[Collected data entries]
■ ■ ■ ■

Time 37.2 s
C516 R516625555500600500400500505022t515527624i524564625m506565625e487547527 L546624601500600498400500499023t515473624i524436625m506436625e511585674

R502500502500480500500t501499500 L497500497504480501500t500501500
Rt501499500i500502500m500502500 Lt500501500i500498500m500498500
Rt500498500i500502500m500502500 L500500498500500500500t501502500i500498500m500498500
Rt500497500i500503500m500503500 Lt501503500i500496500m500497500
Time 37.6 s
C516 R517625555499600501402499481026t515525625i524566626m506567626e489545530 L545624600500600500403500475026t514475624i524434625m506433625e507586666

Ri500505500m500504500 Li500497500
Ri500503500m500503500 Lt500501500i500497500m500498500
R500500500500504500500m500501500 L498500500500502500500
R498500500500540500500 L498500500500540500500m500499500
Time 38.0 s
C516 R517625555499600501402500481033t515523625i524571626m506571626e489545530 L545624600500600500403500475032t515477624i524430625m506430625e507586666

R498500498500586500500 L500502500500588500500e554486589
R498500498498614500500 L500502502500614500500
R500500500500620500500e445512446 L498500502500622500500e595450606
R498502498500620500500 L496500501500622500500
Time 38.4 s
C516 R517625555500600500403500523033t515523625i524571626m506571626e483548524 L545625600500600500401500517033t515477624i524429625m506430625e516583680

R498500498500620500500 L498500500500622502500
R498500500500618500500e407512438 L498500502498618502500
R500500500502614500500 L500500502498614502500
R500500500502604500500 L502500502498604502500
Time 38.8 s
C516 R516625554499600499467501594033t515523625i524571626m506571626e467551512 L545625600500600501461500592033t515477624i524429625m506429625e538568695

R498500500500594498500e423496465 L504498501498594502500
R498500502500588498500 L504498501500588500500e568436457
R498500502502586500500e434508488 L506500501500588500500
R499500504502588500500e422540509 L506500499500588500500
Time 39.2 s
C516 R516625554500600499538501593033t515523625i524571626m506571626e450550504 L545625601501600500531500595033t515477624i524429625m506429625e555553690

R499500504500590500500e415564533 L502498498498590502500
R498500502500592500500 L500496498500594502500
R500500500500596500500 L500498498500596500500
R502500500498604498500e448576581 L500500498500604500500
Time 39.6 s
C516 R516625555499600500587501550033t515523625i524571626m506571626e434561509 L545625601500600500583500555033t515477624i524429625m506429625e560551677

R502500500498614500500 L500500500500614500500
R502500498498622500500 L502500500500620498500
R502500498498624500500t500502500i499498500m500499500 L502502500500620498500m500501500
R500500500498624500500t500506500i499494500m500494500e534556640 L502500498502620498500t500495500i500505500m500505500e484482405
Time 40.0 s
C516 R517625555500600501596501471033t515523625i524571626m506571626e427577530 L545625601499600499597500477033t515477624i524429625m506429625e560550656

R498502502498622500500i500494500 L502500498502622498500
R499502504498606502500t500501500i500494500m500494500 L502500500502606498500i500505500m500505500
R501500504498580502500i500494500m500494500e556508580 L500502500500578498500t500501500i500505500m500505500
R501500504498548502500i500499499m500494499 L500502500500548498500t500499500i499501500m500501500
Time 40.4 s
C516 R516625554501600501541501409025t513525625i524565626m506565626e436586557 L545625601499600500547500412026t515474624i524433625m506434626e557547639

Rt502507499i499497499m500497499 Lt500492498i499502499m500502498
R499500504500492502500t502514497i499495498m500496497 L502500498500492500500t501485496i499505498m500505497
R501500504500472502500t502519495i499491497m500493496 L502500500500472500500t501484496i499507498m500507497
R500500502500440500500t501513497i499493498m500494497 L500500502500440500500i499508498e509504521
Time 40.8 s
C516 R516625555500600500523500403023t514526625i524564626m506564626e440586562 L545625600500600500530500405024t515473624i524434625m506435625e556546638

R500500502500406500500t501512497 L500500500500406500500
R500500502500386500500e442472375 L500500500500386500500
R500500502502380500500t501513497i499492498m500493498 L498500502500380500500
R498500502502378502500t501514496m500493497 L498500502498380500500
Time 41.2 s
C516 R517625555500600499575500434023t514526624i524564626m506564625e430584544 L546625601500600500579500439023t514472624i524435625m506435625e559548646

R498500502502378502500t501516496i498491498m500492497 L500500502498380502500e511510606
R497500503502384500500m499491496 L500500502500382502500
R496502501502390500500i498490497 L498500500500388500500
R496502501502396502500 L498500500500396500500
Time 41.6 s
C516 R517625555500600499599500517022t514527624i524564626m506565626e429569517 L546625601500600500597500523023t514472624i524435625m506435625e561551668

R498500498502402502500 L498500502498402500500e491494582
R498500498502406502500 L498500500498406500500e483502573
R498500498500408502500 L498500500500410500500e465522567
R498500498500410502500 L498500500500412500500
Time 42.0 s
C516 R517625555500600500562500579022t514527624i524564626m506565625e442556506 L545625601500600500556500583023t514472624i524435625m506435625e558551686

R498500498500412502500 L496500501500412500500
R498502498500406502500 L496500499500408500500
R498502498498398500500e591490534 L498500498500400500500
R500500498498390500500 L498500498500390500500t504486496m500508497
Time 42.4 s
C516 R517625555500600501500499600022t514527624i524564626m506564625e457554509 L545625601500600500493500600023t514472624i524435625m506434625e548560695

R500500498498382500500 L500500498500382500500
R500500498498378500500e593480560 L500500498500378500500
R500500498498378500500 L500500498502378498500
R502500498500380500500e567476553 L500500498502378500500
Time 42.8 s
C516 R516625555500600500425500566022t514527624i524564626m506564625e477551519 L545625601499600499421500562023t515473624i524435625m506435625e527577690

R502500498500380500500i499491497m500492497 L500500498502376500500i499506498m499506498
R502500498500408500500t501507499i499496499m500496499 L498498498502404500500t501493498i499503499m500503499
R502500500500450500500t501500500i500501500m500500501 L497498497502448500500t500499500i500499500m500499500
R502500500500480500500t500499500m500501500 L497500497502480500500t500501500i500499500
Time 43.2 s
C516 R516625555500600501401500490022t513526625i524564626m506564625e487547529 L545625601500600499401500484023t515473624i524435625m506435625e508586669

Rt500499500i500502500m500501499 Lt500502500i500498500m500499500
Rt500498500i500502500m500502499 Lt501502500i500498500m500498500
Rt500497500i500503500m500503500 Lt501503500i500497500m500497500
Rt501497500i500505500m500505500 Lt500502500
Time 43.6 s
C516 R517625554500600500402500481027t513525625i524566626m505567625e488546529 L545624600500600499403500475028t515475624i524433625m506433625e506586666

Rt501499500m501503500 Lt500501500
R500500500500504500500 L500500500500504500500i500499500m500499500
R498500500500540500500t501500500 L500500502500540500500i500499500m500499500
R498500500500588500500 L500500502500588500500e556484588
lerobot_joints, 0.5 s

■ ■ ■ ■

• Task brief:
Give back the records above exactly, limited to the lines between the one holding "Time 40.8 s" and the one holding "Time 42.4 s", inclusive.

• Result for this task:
Time 40.8 s
C516 R516625555500600500523500403023t514526625i524564626m506564626e440586562 L545625600500600500530500405024t515473624i524434625m506435625e556546638

R500500502500406500500t501512497 L500500500500406500500
R500500502500386500500e442472375 L500500500500386500500
R500500502502380500500t501513497i499492498m500493498 L498500502500380500500
R498500502502378502500t501514496m500493497 L498500502498380500500
Time 41.2 s
C516 R517625555500600499575500434023t514526624i524564626m506564625e430584544 L546625601500600500579500439023t514472624i524435625m506435625e559548646

R498500502502378502500t501516496i498491498m500492497 L500500502498380502500e511510606
R497500503502384500500m499491496 L500500502500382502500
R496502501502390500500i498490497 L498500500500388500500
R496502501502396502500 L498500500500396500500
Time 41.6 s
C516 R517625555500600499599500517022t514527624i524564626m506565626e429569517 L546625601500600500597500523023t514472624i524435625m506435625e561551668

R498500498502402502500 L498500502498402500500e491494582
R498500498502406502500 L498500500498406500500e483502573
R498500498500408502500 L498500500500410500500e465522567
R498500498500410502500 L498500500500412500500
Time 42.0 s
C516 R517625555500600500562500579022t514527624i524564626m506565625e442556506 L545625601500600500556500583023t514472624i524435625m506435625e558551686

R498500498500412502500 L496500501500412500500
R498502498500406502500 L496500499500408500500
R498502498498398500500e591490534 L498500498500400500500
R500500498498390500500 L498500498500390500500t504486496m500508497
Time 42.4 s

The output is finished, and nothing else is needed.